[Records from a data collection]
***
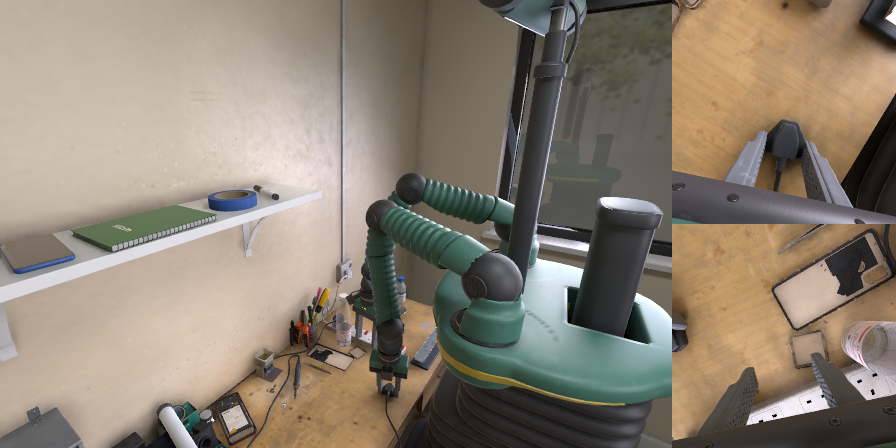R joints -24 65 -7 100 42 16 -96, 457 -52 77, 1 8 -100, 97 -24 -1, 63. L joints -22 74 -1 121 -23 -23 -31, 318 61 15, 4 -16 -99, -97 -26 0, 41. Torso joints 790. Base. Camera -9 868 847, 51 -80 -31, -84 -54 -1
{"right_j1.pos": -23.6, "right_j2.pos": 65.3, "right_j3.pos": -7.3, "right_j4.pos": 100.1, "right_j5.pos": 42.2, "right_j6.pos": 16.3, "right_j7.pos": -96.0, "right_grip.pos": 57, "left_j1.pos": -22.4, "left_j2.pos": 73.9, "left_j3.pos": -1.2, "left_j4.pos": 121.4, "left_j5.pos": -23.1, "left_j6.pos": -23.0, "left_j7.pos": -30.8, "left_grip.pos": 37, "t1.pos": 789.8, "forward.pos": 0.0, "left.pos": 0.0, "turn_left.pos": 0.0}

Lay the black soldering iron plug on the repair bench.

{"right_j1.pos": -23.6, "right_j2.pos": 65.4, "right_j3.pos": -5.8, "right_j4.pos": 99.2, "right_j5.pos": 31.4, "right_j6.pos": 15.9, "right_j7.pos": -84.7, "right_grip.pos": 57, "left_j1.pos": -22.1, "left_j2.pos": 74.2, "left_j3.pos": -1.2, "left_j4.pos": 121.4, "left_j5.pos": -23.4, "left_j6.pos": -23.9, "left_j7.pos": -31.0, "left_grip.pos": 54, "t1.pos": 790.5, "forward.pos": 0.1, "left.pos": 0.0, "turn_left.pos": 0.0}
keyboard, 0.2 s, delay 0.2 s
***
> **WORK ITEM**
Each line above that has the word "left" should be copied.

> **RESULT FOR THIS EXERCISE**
{"right_j1.pos": -23.6, "right_j2.pos": 65.3, "right_j3.pos": -7.3, "right_j4.pos": 100.1, "right_j5.pos": 42.2, "right_j6.pos": 16.3, "right_j7.pos": -96.0, "right_grip.pos": 57, "left_j1.pos": -22.4, "left_j2.pos": 73.9, "left_j3.pos": -1.2, "left_j4.pos": 121.4, "left_j5.pos": -23.1, "left_j6.pos": -23.0, "left_j7.pos": -30.8, "left_grip.pos": 37, "t1.pos": 789.8, "forward.pos": 0.0, "left.pos": 0.0, "turn_left.pos": 0.0}
{"right_j1.pos": -23.6, "right_j2.pos": 65.4, "right_j3.pos": -5.8, "right_j4.pos": 99.2, "right_j5.pos": 31.4, "right_j6.pos": 15.9, "right_j7.pos": -84.7, "right_grip.pos": 57, "left_j1.pos": -22.1, "left_j2.pos": 74.2, "left_j3.pos": -1.2, "left_j4.pos": 121.4, "left_j5.pos": -23.4, "left_j6.pos": -23.9, "left_j7.pos": -31.0, "left_grip.pos": 54, "t1.pos": 790.5, "forward.pos": 0.1, "left.pos": 0.0, "turn_left.pos": 0.0}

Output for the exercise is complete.